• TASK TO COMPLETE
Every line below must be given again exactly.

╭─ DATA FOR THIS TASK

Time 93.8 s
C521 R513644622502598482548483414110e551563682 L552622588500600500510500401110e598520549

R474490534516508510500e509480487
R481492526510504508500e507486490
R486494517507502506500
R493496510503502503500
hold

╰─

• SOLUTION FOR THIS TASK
Time 93.8 s
C521 R513644622502598482548483414110e551563682 L552622588500600500510500401110e598520549

R474490534516508510500e509480487
R481492526510504508500e507486490
R486494517507502506500
R493496510503502503500
hold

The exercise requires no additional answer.